Late in the afternoon of May 6th, a zodiac was launched from the R/V Palmer to carry a party of six over to the R/V Gould. A spare MOCNESS underwater unit on the Palmer was "loaned" to the Gould to replace one that had stopped working. And in return, the Gould sent back some other parts that were needed on the Palmer. Later in the evening, a second rendezvous took place to pick up another spare part from the Gould, this time one needed for the repair of the echosounder in BIOMAPER-II.
Eileen Hofmann and the CTD group reported that on May 5, they had completed 21 stations and four full survey transects. Few problems have been encountered with the CTD casts. The continued acquisition of quality data is due in large part to the efforts of the Palmer MT and ET personnel. Their efforts are much appreciated.
At the outer end of the fourth transect, we crossed the southern boundary of the Antarctic Circumpolar Current, which is indicated by water temperature at 200 m of 2°C. Based on this we decided to drop the most offshore station on transect 5 (station 21). The CTD cast at the outer station on transect four (station 20) was to about 3300 m. This cast showed Lower Circumpolar Deep Water at depth. Other water masses, such as South Pacific Deep Water and Weddell Sea Deep Water were not encountered.

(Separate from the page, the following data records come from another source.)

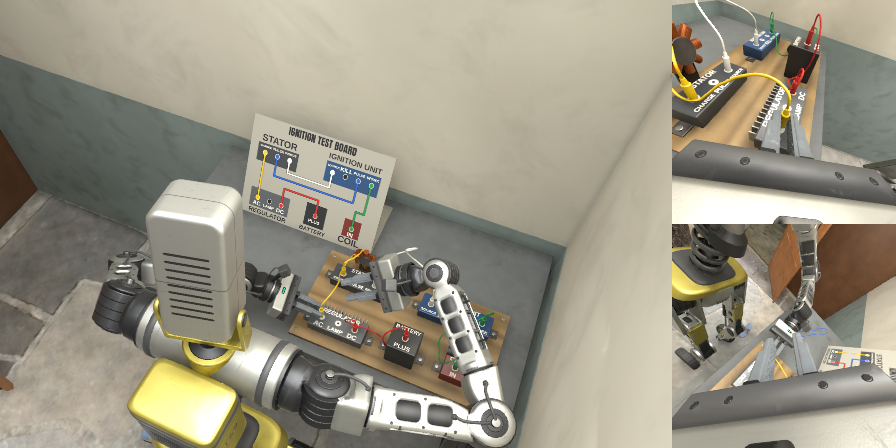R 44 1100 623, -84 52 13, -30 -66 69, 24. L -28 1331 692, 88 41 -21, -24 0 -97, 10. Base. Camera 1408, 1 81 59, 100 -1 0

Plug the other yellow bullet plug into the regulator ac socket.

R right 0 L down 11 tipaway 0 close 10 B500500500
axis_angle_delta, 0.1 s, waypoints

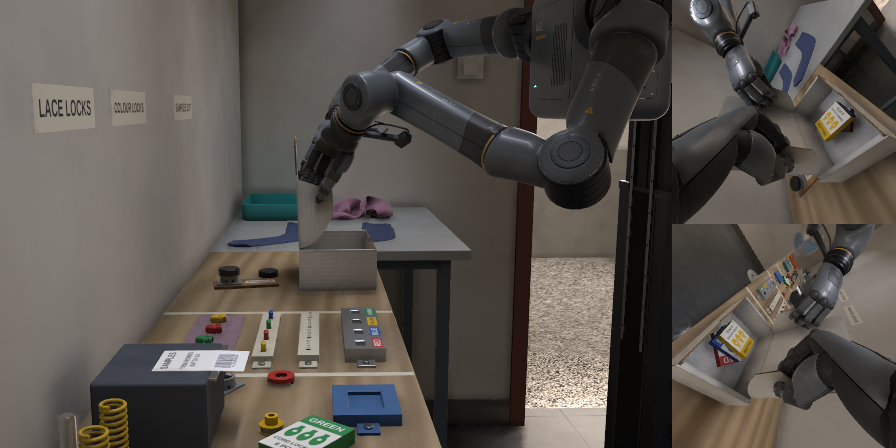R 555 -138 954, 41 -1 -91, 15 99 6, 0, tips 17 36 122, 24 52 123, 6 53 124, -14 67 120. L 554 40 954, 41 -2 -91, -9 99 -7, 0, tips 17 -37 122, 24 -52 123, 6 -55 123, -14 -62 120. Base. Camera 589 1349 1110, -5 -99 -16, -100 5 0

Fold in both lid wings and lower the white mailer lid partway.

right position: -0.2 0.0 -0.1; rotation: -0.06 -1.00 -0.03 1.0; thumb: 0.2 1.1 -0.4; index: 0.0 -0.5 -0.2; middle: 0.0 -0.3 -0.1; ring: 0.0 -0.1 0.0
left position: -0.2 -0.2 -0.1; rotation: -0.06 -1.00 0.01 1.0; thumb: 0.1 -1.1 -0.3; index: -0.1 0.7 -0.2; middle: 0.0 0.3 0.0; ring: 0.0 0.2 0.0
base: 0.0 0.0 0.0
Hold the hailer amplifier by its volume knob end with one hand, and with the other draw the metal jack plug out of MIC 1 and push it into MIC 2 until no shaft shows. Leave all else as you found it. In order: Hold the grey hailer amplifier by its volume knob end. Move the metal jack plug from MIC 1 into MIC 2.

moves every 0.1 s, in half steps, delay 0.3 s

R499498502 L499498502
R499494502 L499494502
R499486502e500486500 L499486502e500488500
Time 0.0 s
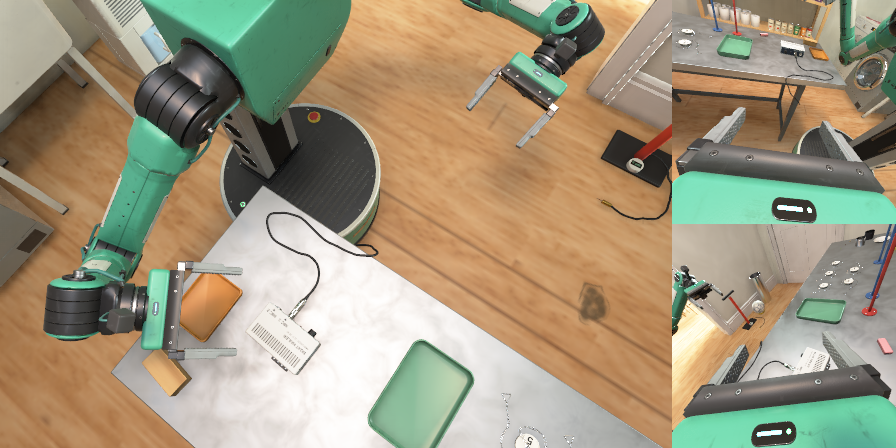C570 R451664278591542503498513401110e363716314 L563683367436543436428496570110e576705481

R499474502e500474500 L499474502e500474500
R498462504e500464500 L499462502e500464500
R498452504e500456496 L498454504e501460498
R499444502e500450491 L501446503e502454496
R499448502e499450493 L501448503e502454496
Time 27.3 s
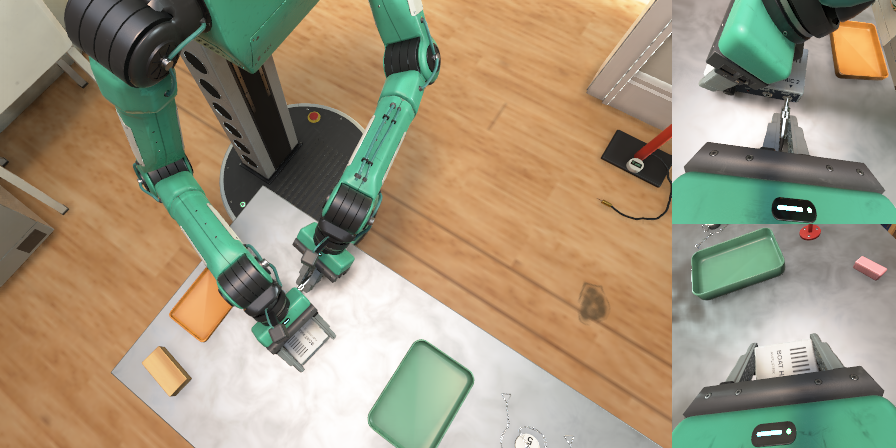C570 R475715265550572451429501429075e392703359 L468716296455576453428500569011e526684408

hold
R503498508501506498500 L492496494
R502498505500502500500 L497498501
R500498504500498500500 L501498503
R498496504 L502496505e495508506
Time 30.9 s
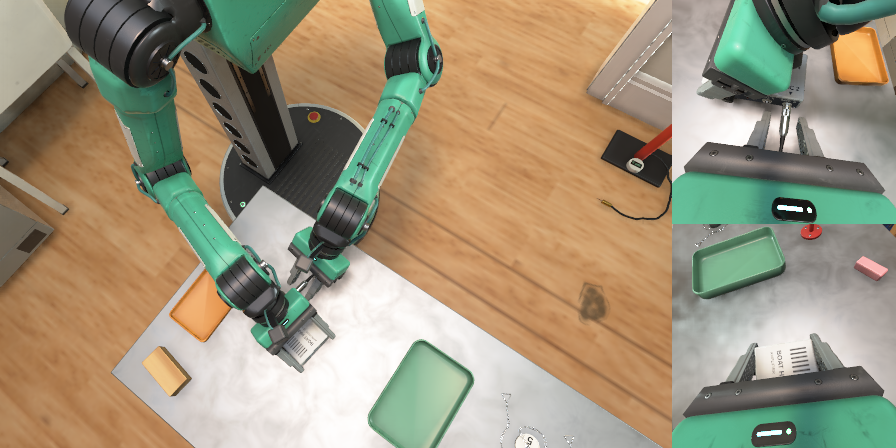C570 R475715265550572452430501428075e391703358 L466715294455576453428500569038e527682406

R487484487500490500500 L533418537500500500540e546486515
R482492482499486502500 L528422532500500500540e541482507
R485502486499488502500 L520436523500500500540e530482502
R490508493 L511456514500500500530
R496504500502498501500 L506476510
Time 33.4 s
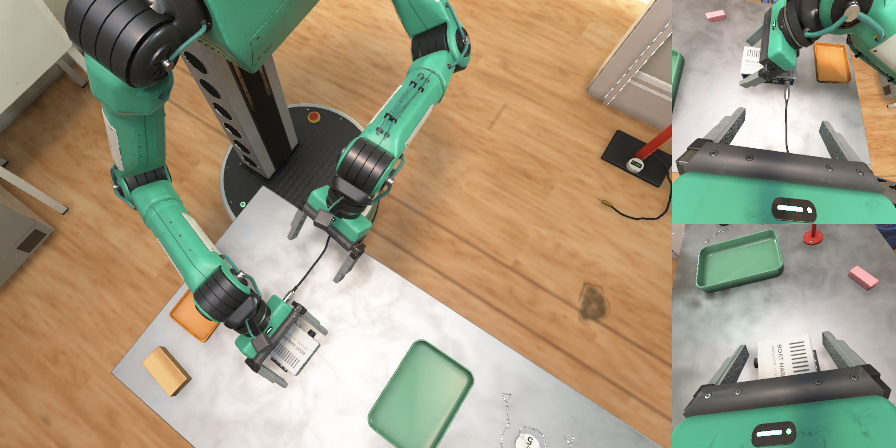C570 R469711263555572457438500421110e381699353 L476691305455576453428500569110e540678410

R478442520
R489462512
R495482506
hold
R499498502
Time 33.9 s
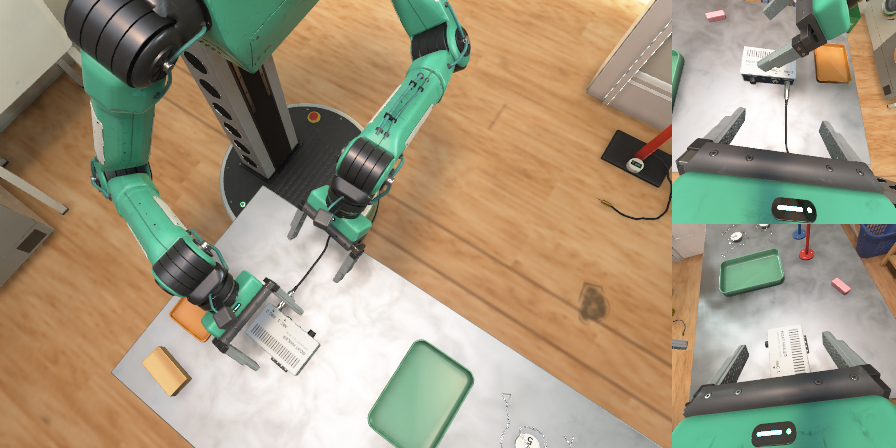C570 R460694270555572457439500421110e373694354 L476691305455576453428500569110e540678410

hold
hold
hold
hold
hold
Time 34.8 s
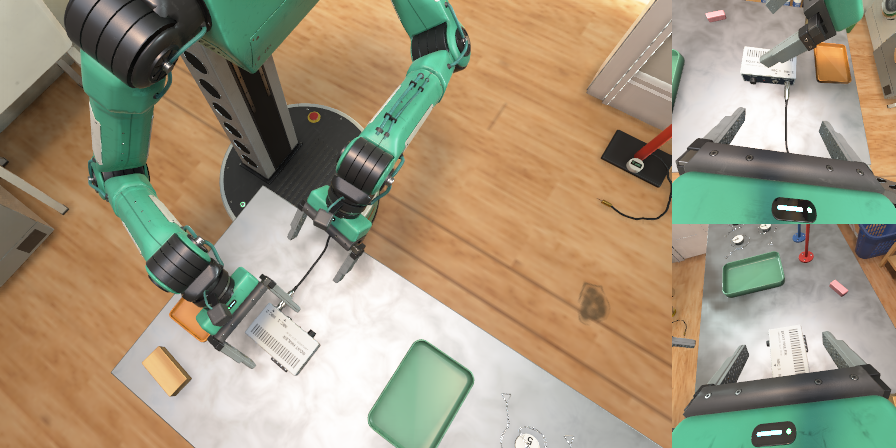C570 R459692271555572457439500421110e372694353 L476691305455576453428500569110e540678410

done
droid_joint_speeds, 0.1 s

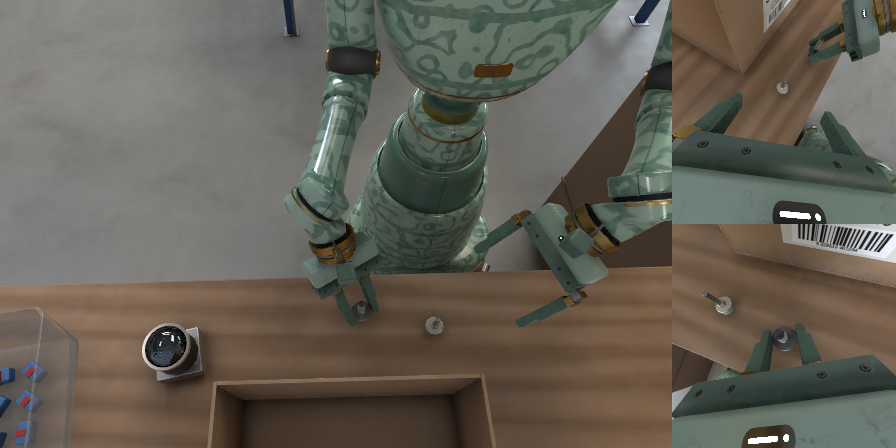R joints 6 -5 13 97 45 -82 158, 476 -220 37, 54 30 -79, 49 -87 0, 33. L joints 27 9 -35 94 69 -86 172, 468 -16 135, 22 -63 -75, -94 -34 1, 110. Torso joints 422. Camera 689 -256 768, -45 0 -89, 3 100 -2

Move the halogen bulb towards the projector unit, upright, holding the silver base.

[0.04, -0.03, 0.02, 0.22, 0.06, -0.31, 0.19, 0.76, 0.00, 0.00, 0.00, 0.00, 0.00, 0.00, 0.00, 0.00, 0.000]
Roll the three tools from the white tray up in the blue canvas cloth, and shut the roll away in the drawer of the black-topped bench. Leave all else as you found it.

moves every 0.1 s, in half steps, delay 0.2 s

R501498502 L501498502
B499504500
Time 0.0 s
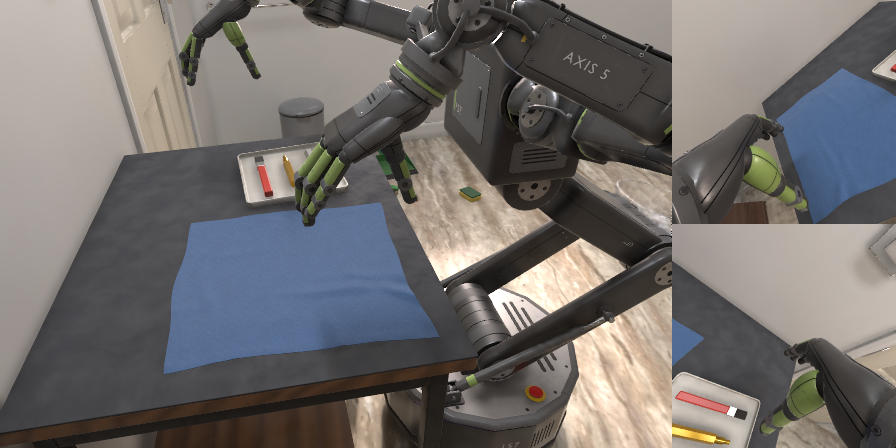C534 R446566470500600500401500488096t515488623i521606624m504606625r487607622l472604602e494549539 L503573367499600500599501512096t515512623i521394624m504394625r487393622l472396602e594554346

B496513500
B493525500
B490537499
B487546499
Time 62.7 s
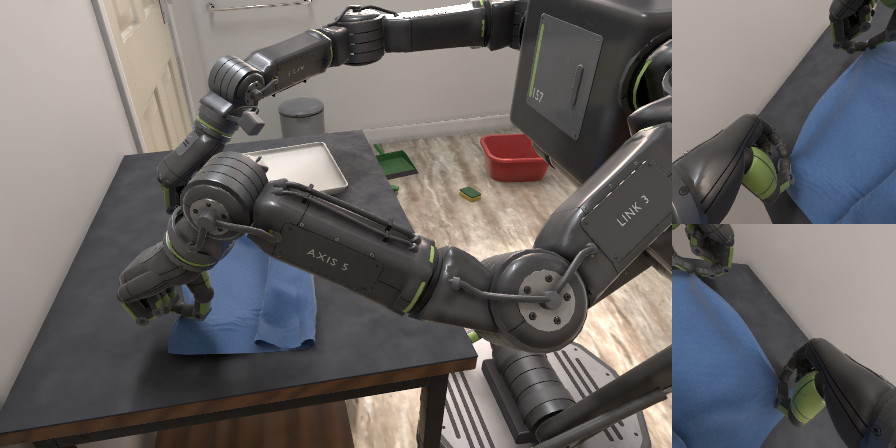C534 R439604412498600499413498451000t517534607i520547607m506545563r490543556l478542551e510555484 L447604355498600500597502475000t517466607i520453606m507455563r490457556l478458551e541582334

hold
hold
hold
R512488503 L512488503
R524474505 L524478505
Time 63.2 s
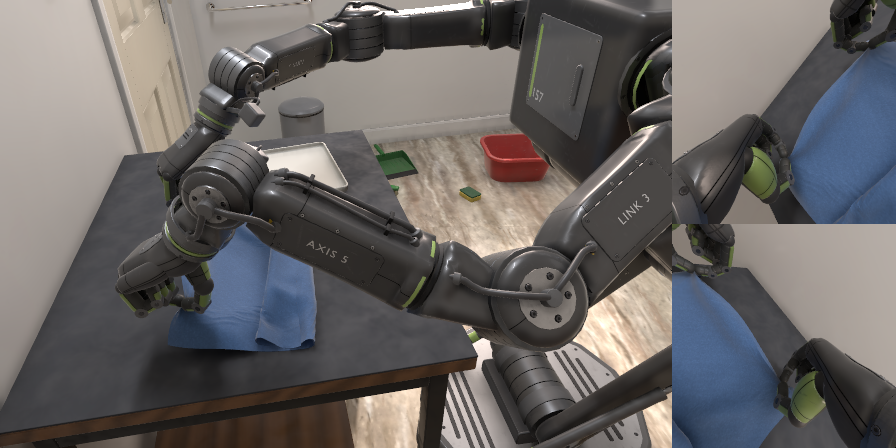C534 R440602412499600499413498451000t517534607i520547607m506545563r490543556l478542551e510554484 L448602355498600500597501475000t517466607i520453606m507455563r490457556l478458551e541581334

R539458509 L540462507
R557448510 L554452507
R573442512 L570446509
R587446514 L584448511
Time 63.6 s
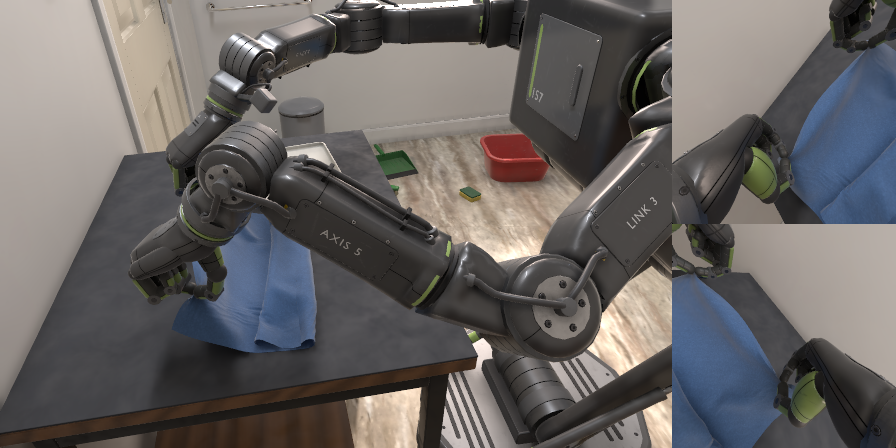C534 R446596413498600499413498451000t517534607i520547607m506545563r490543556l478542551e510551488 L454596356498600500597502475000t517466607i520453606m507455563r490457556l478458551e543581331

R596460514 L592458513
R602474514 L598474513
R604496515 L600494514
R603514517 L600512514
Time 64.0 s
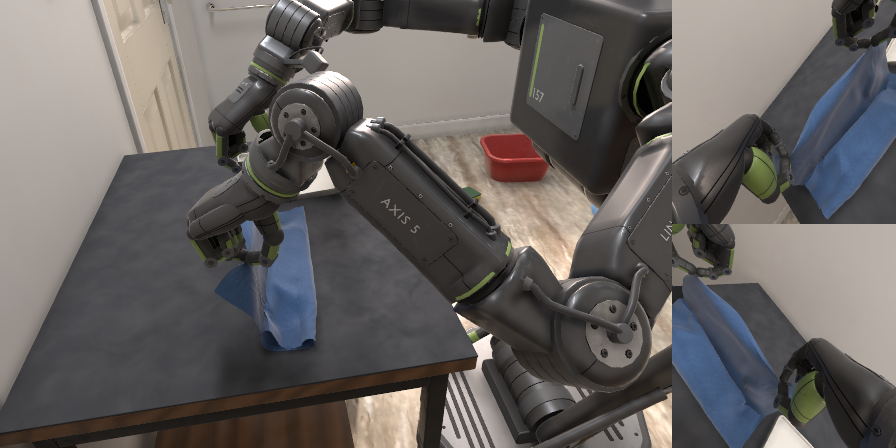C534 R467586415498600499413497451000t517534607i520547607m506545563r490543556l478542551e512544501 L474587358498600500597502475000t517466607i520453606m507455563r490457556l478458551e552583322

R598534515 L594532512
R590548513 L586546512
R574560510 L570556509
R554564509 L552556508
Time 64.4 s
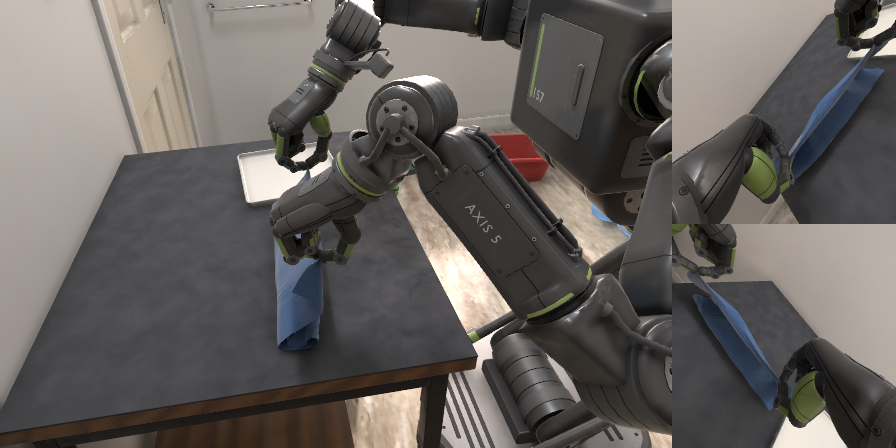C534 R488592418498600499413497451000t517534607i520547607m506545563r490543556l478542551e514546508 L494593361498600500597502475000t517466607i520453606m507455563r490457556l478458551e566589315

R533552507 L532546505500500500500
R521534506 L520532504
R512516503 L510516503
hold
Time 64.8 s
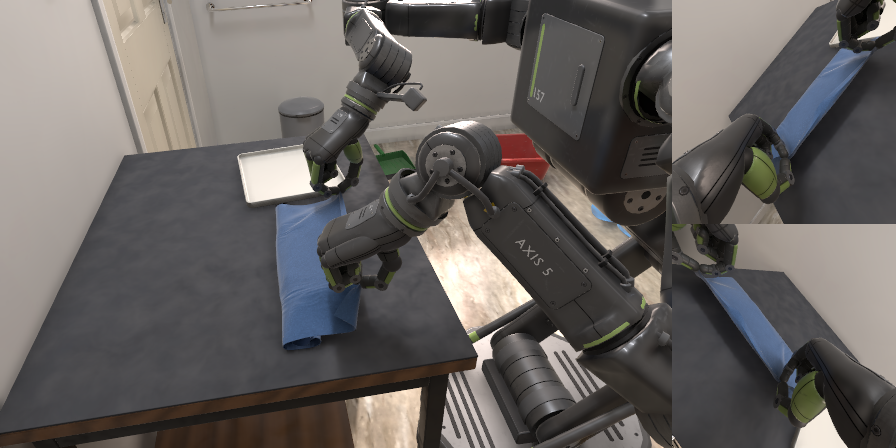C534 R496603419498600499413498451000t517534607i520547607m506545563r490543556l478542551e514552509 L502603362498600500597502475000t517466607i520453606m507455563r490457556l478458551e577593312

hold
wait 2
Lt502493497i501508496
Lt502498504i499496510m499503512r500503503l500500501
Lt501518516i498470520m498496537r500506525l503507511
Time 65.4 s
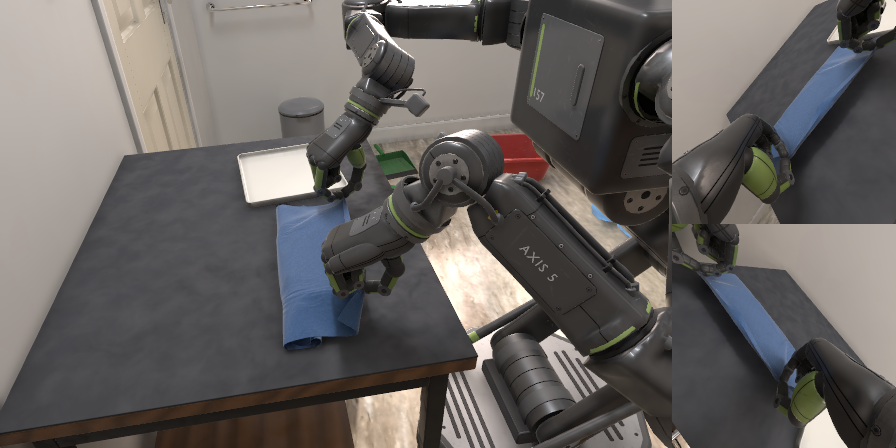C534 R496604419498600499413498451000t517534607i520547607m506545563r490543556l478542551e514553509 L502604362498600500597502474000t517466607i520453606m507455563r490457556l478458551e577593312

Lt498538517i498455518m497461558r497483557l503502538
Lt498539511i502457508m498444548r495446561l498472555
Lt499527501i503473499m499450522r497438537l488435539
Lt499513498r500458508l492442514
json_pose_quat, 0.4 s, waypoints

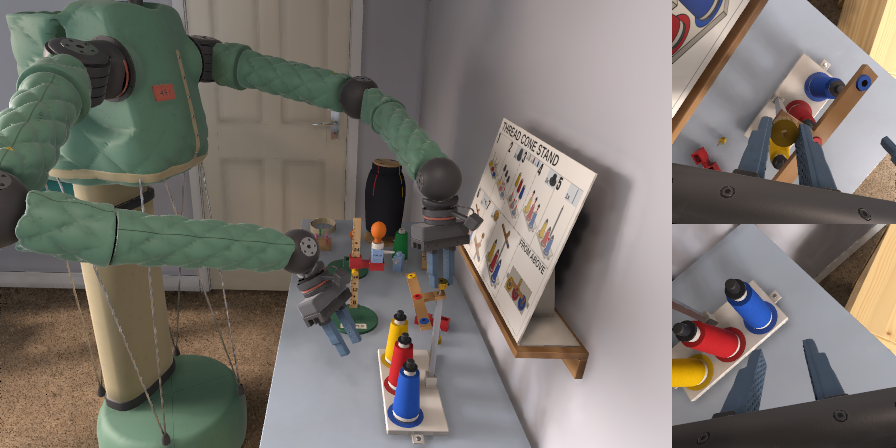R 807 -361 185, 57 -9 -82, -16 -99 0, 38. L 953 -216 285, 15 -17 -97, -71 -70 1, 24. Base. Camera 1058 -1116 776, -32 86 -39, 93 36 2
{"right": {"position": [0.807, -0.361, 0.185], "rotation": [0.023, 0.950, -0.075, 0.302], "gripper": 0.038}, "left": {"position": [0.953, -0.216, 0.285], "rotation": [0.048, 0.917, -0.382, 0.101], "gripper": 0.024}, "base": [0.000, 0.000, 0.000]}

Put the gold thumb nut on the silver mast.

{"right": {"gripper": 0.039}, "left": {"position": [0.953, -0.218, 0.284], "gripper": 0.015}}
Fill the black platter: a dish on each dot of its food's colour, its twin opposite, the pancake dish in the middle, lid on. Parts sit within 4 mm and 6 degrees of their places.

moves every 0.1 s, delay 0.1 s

Between stations 20 and 21 the CTD group did a XCTD drop which indicated that we were at the offshore side of the southern boundary of the ACC. This was confirmed by the CTD cast at station 22, which is the outer station on the fifth transect. We are now steaming inshore along this transect and will use XCTD casts in between the CTD casts to characterize the spatial extent of the southern ACC boundary.
The horizontal distribution of the temperature maximum below 200 m shows clearly Upper Cricumpolar Deep Water flooding the continental shelf throughout the northern part of the study grid. The axis of the onshore flow seems to be aligned with the canyon that extends from the shelf break across the shelf and into Marguerite Bay. A large meander of the southern ACC boundary is overlying the northern portion of the study grid and is providing the source of the Upper Cricumpolar Deep Water that is flooding the shelf.
It is encouraging that the hydrographic structure of the west Antarctic Peninsula shelf waters is similar to what was suggested during planning of the SO GLOBEC cruises. A preliminary look at some of the biological distributions suggests that these are following the water mass structure.
Bob Beardsley has now gathered enough meteorological data since the
beginning of the cruise to put together a synopsis as a May 6th Met report.
During this period, the winds were mostly southward and eastward, with speeds varying from near zero to a maximum of 22 m/s (~44 kts). The mean wind was 7 m/s towards 128T (SE), with an average scalar wind speed of 10 m/s (~20 kts). The mean air temperature was -0.9°C, mean SST was -0.6°C, and the mean relative humidity was 92%. The skies were mostly overcast, with periods of fog and snow flurries and little direct sunlight.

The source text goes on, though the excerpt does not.